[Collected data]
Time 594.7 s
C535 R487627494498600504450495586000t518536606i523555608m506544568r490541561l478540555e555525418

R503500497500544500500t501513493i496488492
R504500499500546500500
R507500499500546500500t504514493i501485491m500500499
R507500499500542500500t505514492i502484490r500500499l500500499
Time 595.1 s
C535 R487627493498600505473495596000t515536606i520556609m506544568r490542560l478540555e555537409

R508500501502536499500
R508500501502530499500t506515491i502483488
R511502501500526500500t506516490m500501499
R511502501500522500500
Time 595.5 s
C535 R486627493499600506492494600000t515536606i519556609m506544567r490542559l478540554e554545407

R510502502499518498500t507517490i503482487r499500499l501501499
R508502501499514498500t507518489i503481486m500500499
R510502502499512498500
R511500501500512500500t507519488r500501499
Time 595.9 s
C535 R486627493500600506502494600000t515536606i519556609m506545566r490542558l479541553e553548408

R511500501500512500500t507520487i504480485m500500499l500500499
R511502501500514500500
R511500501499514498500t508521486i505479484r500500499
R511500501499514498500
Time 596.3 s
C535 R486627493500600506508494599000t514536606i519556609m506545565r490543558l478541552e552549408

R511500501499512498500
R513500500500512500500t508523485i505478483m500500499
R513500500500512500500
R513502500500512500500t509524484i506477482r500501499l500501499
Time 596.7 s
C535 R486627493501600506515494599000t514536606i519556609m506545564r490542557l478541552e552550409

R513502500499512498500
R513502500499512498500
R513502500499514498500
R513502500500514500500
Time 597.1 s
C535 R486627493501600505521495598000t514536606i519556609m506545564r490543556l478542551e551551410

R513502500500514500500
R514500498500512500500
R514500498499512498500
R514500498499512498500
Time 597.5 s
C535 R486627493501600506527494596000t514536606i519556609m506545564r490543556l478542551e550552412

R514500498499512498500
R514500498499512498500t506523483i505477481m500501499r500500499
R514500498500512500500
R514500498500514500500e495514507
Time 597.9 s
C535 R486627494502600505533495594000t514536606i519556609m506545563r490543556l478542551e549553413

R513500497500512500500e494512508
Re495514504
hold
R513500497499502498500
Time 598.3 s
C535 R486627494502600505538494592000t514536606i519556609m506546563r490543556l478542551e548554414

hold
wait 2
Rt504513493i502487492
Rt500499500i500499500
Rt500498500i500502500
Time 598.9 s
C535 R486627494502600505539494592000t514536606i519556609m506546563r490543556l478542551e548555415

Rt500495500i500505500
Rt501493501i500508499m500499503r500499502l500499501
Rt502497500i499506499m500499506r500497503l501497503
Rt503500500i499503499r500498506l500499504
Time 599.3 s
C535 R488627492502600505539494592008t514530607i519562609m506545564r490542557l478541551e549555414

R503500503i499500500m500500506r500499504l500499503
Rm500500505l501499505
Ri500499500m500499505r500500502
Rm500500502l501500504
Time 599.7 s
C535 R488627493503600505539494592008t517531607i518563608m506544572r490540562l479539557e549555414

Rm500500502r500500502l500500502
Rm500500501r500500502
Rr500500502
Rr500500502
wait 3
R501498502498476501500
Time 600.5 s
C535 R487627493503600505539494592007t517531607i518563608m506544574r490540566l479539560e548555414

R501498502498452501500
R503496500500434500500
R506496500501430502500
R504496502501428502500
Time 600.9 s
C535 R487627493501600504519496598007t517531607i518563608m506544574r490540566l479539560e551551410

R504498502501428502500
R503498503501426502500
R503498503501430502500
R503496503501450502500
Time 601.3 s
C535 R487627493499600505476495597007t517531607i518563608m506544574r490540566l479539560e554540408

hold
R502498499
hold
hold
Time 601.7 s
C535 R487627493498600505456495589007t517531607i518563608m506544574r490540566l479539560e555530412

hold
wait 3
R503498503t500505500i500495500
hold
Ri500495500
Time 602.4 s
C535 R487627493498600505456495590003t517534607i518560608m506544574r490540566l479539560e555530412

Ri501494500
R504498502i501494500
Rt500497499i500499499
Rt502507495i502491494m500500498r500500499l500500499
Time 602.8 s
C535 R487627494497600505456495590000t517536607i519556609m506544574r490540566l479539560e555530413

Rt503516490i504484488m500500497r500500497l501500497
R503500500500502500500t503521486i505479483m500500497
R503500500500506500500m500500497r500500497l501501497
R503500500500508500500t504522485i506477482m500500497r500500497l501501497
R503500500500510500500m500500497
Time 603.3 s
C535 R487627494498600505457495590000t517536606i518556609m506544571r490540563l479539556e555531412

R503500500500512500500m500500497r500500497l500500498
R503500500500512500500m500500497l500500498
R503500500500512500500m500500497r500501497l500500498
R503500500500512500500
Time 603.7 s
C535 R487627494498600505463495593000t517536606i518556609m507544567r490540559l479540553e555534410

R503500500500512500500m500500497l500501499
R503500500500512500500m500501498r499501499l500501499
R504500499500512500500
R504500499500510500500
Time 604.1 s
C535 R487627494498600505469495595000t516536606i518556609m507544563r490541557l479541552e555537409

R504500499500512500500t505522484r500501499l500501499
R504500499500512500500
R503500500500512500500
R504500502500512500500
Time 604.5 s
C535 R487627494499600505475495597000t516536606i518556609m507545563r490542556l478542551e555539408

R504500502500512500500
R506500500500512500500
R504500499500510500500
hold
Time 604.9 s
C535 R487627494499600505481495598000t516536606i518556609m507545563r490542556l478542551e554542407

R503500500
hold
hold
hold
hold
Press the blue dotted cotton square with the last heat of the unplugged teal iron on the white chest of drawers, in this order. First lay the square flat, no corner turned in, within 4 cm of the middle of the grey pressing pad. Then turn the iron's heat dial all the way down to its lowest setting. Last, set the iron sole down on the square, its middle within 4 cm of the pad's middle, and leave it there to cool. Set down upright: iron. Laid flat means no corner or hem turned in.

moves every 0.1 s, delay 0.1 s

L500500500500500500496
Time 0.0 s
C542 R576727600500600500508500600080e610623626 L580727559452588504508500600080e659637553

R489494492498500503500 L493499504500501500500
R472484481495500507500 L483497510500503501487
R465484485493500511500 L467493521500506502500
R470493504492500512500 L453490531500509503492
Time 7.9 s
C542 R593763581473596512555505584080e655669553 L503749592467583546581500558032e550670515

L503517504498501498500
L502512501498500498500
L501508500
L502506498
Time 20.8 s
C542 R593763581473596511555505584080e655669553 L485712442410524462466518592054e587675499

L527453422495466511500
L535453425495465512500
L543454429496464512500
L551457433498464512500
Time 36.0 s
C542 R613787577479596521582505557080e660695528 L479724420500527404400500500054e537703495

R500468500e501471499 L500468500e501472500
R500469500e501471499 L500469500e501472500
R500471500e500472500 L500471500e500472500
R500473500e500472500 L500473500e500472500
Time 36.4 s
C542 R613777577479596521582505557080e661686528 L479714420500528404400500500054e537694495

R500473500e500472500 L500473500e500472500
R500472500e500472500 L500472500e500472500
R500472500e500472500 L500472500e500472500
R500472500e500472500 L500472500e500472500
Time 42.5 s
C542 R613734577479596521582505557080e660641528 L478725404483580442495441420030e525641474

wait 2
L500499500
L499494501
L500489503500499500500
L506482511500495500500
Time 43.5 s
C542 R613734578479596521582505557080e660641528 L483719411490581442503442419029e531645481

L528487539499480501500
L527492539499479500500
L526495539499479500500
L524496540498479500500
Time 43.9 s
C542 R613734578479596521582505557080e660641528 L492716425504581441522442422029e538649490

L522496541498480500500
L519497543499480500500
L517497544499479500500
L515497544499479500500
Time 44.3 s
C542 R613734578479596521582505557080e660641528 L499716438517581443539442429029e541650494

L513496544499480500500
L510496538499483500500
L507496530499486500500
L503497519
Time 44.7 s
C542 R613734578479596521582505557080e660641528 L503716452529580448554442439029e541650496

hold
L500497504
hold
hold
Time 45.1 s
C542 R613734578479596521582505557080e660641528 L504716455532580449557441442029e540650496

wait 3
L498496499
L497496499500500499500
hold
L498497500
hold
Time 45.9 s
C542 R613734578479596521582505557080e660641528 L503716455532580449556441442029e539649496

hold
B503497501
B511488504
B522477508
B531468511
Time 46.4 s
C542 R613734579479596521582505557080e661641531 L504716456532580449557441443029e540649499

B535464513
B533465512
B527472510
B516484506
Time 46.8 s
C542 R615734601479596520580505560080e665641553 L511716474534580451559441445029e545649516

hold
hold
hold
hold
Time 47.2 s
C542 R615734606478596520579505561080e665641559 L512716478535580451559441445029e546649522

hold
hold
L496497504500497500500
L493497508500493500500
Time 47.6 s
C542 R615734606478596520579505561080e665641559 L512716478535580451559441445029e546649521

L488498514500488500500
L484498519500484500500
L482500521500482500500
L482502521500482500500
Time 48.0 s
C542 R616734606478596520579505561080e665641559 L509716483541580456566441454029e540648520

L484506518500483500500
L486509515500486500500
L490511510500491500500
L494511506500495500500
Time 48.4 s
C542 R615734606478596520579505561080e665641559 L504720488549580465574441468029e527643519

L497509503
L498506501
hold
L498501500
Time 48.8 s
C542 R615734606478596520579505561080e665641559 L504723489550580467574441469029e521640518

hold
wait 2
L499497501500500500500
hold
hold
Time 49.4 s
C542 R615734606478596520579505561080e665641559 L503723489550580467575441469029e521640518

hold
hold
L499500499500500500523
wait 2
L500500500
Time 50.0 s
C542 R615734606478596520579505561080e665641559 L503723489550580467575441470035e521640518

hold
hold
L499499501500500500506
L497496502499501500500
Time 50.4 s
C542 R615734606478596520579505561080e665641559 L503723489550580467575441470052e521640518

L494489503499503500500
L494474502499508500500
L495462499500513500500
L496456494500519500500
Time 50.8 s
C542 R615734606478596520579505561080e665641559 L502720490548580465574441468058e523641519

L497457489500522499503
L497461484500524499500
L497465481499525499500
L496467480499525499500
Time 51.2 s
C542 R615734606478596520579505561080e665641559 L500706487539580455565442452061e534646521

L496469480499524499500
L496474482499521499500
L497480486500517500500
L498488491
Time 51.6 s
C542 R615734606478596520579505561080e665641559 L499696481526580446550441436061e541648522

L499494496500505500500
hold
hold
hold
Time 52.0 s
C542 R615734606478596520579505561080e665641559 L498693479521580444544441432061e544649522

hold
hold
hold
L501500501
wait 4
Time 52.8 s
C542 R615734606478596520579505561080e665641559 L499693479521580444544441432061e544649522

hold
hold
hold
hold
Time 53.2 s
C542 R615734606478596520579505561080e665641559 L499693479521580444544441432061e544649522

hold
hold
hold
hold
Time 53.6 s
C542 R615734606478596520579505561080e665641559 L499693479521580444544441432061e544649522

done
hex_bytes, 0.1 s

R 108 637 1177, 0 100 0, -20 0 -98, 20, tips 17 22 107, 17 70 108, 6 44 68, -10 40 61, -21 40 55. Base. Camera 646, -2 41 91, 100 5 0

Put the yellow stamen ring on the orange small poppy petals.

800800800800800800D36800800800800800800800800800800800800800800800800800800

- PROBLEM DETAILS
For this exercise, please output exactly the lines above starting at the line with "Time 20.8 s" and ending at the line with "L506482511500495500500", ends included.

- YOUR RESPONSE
Time 20.8 s
C542 R593763581473596511555505584080e655669553 L485712442410524462466518592054e587675499

L527453422495466511500
L535453425495465512500
L543454429496464512500
L551457433498464512500
Time 36.0 s
C542 R613787577479596521582505557080e660695528 L479724420500527404400500500054e537703495

R500468500e501471499 L500468500e501472500
R500469500e501471499 L500469500e501472500
R500471500e500472500 L500471500e500472500
R500473500e500472500 L500473500e500472500
Time 36.4 s
C542 R613777577479596521582505557080e661686528 L479714420500528404400500500054e537694495

R500473500e500472500 L500473500e500472500
R500472500e500472500 L500472500e500472500
R500472500e500472500 L500472500e500472500
R500472500e500472500 L500472500e500472500
Time 42.5 s
C542 R613734577479596521582505557080e660641528 L478725404483580442495441420030e525641474

wait 2
L500499500
L499494501
L500489503500499500500
L506482511500495500500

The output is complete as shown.